Gezi zamanında ‘yüzde 50’yi zor tutuyorum’ diyen zihniyetin yasallaşmış halidir bugün karşımızda olan. Ülkede biriken gazı çok iyi gören bir aklın kendi adına hazırlıklarını yapmasından ibaret. Muhalefet olarak daha kalabalık olmak değil mesele, iş organize olmakta. Şimdi her yerde kendi ‘seferberlik tetkik kurullarını’ kuruyor. Bunu da resmen ilan etmiş oldu.
Her gün ekranlardan boca edilen “vatan hainleri, ülkeyi satanlar, din düşmanları” nefret seanslarının, ecdat ve din soslu propagandanın elbette bir sebebi var. Sadece kendi başına Kurtlar Vadisi’nin zamanında tornadan geçirdiği serseri tipleri düşününce bütün devlet imkanları ile yapılan beyin yıkamanın nasıl tipler türeteceğini tahmin etmek zor değil. ‘Allah adına vurun, acımayın, sağ komayın’ bu işin kafalarındaki finali.
Zaten sinmiş ve sindirilmiş muhalefetin tabanına bir kere daha yaklaşma vururum mesajı veriliyor. Wikileaks belgelerinde ‘Allah’a inanır ama Allah’a güvenmez’ şeklinde tarif edilen adamın her şeyi garantiye alma paranoyası. Hala seçimle gider diyen var mı? Şu an için olur ya kaybedecekleri bir seçim bile ülkenin kan gölüne dönmesi demek.

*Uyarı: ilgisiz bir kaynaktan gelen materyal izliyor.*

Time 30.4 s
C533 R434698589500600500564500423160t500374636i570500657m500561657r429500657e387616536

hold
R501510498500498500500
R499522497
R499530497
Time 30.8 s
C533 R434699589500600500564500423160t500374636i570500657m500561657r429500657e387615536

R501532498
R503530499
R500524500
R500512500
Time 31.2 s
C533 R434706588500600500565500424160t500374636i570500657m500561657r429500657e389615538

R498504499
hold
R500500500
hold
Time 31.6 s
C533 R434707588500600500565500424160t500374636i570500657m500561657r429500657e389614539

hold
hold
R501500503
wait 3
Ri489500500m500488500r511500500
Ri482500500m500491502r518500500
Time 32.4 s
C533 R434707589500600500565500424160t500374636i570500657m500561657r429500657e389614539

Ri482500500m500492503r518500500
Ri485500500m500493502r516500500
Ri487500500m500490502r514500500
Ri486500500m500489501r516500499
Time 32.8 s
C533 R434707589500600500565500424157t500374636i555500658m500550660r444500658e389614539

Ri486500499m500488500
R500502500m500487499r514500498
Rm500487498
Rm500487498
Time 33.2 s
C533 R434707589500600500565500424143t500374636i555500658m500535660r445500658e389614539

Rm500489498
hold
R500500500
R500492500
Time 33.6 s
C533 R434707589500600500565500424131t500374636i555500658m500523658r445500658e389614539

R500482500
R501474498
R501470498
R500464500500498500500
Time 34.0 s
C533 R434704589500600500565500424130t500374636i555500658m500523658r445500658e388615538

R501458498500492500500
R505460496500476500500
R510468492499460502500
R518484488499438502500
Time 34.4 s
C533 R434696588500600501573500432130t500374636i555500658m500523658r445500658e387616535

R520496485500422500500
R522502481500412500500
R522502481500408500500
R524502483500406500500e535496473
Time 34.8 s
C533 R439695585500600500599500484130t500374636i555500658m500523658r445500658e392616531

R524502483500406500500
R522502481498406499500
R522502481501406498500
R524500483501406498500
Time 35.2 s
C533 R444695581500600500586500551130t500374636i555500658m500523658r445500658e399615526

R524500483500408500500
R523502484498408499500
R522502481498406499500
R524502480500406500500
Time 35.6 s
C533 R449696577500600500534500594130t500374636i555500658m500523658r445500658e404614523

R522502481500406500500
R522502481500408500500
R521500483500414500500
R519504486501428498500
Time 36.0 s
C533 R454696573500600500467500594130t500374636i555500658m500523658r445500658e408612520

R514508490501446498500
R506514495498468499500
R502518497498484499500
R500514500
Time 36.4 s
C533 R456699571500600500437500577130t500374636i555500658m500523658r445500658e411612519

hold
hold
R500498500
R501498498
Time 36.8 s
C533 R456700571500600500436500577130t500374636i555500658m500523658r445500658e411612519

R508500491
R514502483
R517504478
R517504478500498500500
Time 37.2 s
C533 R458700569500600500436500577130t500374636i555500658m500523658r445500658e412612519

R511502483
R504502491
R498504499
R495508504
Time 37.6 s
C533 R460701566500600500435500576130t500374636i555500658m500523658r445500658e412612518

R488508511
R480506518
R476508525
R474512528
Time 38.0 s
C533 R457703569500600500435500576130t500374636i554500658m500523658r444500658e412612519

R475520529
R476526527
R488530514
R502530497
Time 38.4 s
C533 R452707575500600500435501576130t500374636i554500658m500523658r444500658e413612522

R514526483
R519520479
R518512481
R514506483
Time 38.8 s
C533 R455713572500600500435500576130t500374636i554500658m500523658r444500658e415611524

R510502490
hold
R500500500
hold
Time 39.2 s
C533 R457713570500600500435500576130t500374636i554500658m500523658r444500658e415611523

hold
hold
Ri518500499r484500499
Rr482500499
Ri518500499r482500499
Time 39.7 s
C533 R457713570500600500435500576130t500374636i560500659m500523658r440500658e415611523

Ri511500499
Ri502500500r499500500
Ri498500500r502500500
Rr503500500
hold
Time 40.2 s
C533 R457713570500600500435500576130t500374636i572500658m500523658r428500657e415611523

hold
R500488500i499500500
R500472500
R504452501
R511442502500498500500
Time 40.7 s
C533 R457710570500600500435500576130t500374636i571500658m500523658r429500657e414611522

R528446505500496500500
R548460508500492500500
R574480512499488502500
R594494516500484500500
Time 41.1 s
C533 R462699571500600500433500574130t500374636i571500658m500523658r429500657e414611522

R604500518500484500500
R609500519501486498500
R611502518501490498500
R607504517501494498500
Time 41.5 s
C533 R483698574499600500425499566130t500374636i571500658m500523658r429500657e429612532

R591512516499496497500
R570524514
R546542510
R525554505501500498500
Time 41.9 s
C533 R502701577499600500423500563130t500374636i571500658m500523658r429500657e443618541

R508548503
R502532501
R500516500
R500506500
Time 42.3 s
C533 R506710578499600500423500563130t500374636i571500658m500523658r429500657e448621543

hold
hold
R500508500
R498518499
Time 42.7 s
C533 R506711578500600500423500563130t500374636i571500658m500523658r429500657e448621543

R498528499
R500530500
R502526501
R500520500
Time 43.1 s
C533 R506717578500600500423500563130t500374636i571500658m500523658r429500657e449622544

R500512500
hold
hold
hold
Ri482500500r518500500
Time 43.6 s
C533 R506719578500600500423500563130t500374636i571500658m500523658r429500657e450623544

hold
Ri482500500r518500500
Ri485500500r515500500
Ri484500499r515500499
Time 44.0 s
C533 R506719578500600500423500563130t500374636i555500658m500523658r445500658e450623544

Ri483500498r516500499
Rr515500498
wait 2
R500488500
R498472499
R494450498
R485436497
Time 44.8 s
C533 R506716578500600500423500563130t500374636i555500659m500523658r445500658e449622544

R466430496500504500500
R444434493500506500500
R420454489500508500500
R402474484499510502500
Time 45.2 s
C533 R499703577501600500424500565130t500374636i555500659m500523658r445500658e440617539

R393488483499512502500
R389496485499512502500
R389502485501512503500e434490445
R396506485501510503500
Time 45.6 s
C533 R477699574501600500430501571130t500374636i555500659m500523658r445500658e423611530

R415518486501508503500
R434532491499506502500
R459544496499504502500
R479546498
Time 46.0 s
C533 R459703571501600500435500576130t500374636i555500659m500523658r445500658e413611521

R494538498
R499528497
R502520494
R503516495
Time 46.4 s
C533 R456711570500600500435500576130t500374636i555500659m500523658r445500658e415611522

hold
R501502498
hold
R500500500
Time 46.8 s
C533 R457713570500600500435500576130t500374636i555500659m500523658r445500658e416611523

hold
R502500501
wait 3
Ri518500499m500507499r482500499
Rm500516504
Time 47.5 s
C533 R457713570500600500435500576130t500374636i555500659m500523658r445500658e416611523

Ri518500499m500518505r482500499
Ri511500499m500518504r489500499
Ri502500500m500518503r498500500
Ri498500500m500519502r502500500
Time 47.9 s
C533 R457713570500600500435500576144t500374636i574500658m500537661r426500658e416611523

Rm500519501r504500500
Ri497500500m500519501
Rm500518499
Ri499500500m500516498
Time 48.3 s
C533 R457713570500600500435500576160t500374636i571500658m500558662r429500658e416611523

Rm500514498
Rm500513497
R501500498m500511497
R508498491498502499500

PEK DİLE GETİRİLMEYEN MESELE
Bunlar aşağı yukarı sosyal medyada ve bazı köşe yazılarında dile getirilen düşünceler. Bir şey daha var ki pek söylenmiyor. Bu son KHK ile 15 Temmuz’un bir senaryo, prime time’da yayınlanan profesyonel bir harp oyunu olduğu kesinlik kazanmıştır. Hiçbir anlamı olmayan köprüyü tek taraflı trafiğe kapatıp zavallı askerleri bir başına orada katillere teslim etmenin izahıdır. Yataklarından kaldırılıp isim isim çağrılarak Kavacık meydanına silahsız bırakılan askeri öğrencilerin neden linç edildiği bugün bir kez daha netlik kazanmıştır. Ankara’nın yarısını kaplayan Saray dururken kavşağına zararsız insanların üzerine bomba atılması şimdi bir kez daha kafalara oturmuştur.
İş silaha, sokağa düştüğünde hadiseleri kim bastırırsa ülkeyi o yönetir. Bütün geri kalmış ülkelerde bu böyle olmuştur. O yüzden akıllarından geçen kendi sonları olacak.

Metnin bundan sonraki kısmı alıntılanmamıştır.